American soldier in the American Civil War

Charles Amory Clark (January 26, 1841 - December 22, 1913) was an American soldier who fought in the American Civil War. Clark received the country's highest award for bravery during combat, the Medal of Honor, for his action at Brooks Ford, Virginia on May 4, 1863. He was honored with the award on May 13, 1896.

==Biography==
Clark was born in Sangerville, Maine on January 26, 1841. He enlisted with the 6th Maine Infantry in July 1861, and was commissioned as a lieutenant in February 1862. He later served as captain and assistant adjutant general of volunteers from May to October 1864.

After the war, he worked as a lawyer in Cedar Rapids, Iowa. He was active in the Grand Army of the Republic, and was elected its national judge advocate general in 1905 and the department commander of Iowa in 1906. He was also a companion of the Iowa Commandery of the Military Order of the Loyal Legion of the United States. He was named a regent of the University of Iowa in 1907.

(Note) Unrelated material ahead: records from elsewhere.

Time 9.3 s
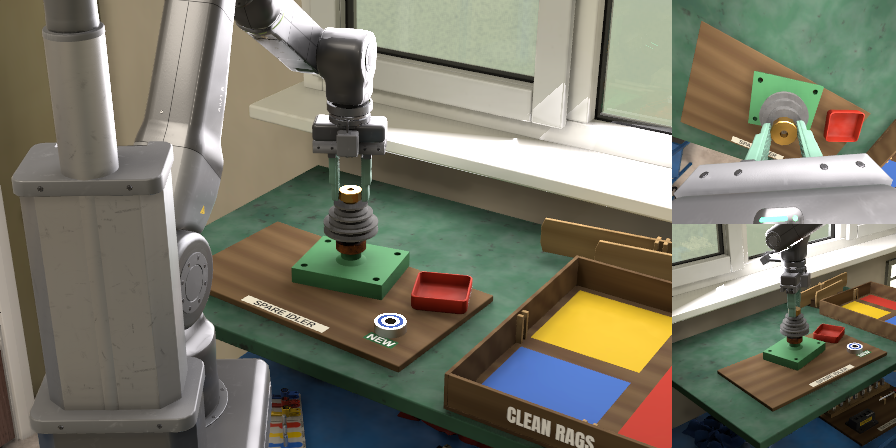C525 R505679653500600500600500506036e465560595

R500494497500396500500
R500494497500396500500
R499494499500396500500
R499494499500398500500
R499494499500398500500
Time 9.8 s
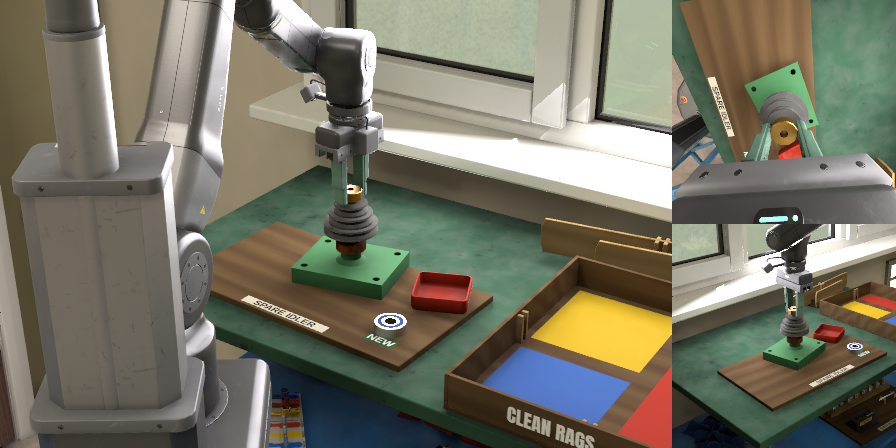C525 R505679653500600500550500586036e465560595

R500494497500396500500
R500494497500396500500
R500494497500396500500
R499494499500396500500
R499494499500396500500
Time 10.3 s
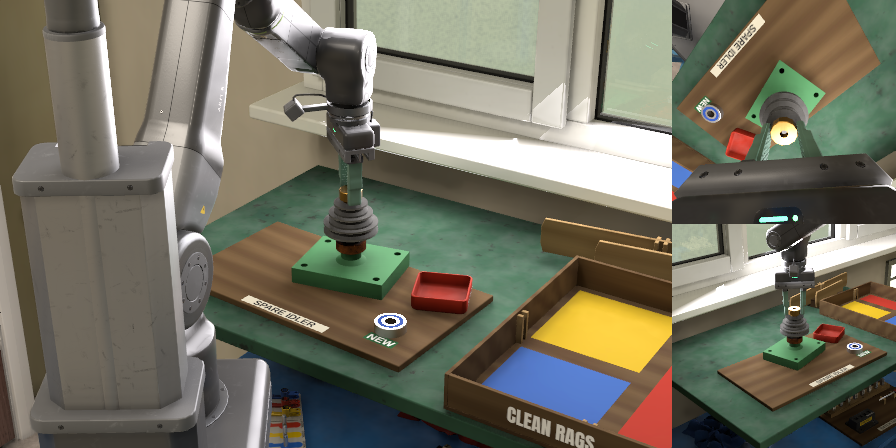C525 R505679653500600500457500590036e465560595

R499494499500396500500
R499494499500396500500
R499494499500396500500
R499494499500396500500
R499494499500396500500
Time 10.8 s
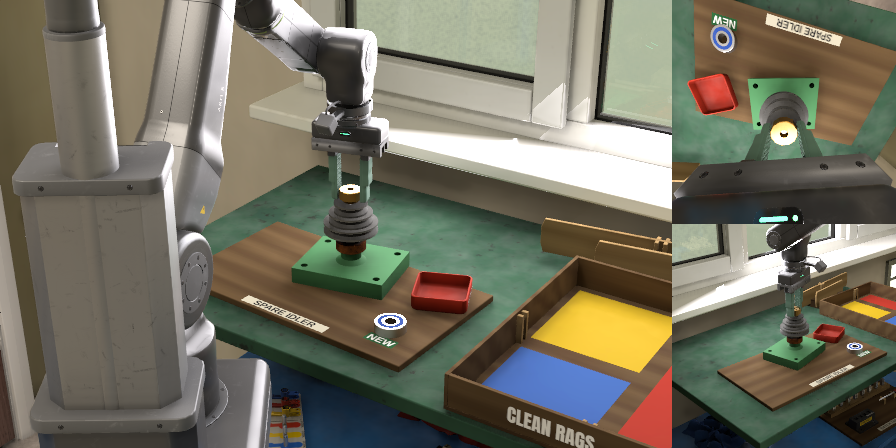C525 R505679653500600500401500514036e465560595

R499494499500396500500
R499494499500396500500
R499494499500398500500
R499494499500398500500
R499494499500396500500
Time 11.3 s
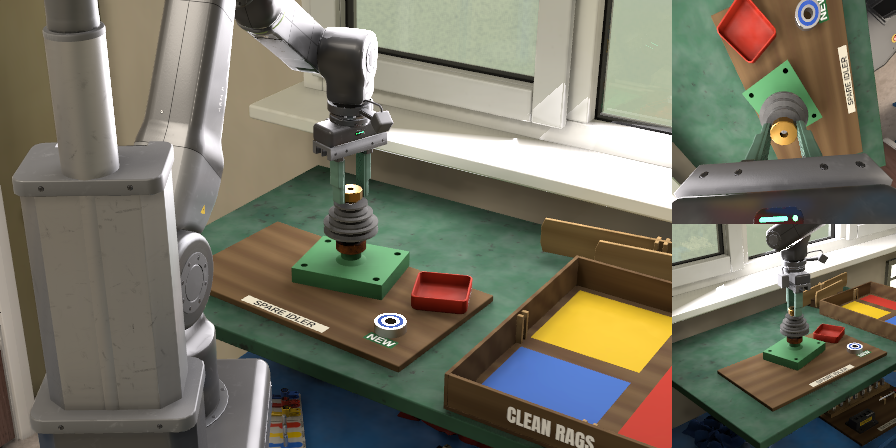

Clark died at his home in Cedar Rapids on December 22, 1913, and his remains are interred at the Oak Hill Cemetery.

==Medal of Honor citation==

Having voluntarily taken command of his regiment in the absence of its commander, at great personal risk and with remarkable presence of mind and fertility of resource led the command down an exceedingly precipitous embankment to the Rappahannock River and by his gallantry, coolness, and good judgment in the face of the enemy saved the command from capture or destruction.